SOHC motorcycle made by MotoTrans under licence from Ducati

The Ducati Vento is a 340 cc single cylinder bevel drive SOHC motorcycle produced by the Spanish manufacturer MotoTrans, who were licensed by Ducati to produce motorcycles under the Ducati brand name and was produced from 1978 to 1983. The model is based on the 350 'wide case' Ducati singles which the Italian Ducati factory had stopped manufacturing in 1974, but which MotoTrans continued to develop and produce. The machine had café racer styling and was intended to be a successor to the earlier 24 Horas.

==Model history==
A prototype was shown at the 1974 Automobile Barcelona Show alongside the touring Forza. The prototype had a single front disc brake and wire wheels.

A second prototype was later shown with twin front discs and cast wheels.

The machine went into production in 1976 with a redesigned frame. A racing seat, clip-ons and rearsets were fitted. Compression ratio was increased to 10:1 and a 32mm Dell'Orto PHF carburettor fitted, which raised engine power to 28 bhp. To save weight, the electric starter used on the Forza was not fitted. Most of the machines were finished in green, but some later machines were finished in red. They were sold mainly in the Spanish Market.

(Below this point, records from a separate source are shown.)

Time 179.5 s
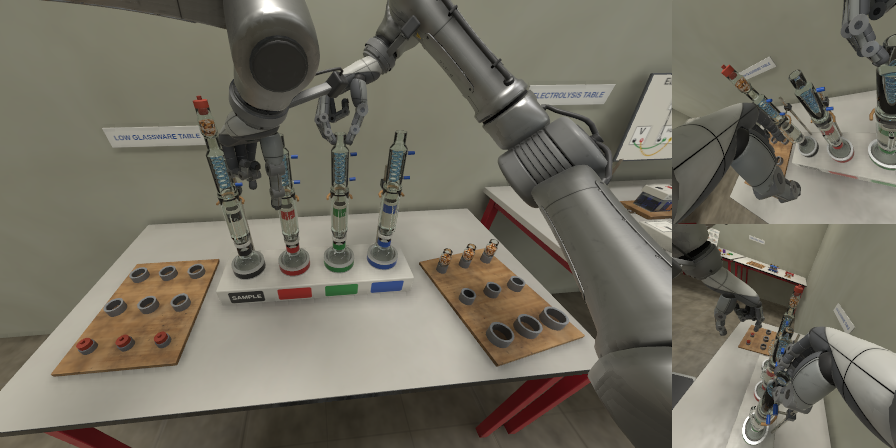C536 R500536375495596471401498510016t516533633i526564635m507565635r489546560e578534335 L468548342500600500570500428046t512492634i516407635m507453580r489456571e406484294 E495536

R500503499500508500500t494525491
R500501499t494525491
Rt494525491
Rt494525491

Production was suspended in late 1981 due to MotoTrans being in financial trouble, but resumed in the Summer of 1982. The next year, 1983, production stopped when the company went into receivership.

==Technical details==
===Engine and transmission===
The single cylinder bevel drive OHC engine was of unit construction and had an alloy head and alloy barrel with cast iron liners. Bore and stroke were 76 × 75 mm giving a displacement of 340 cc. A 10:1 piston was fitted. Claimed power output was 28 bhp @ 8,000 rpm, giving the machine a top speed of 165 kph.

Fuel was delivered by a 32mm Dell'Orto PHF carburettor. The engine used wet sump lubrication and ignition was by battery and coil.

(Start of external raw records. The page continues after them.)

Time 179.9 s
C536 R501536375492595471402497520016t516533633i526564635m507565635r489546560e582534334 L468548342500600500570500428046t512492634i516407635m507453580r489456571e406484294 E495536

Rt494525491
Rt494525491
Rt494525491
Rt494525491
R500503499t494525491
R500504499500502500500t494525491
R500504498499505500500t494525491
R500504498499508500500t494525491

Primary drive was by gears to a multi-plate wet clutch and 5 speed gearbox. Chain drive took power to the rear wheel.

===Cycle parts===
A single cradle frame was used. Rear suspension was by swinging arm with twin adjustable Telesco Hydrobag gas shock absorbers. At the front Telesco telescopic forks were fitted. Twin Brembo 260 mm diameter disc brakes were fitted on the front and a single Brembo disc of the same size on the rear.

Michelin sports tyres were fitted, 325x18 front and 350x18 rear, on six spoke cast alloy wheels.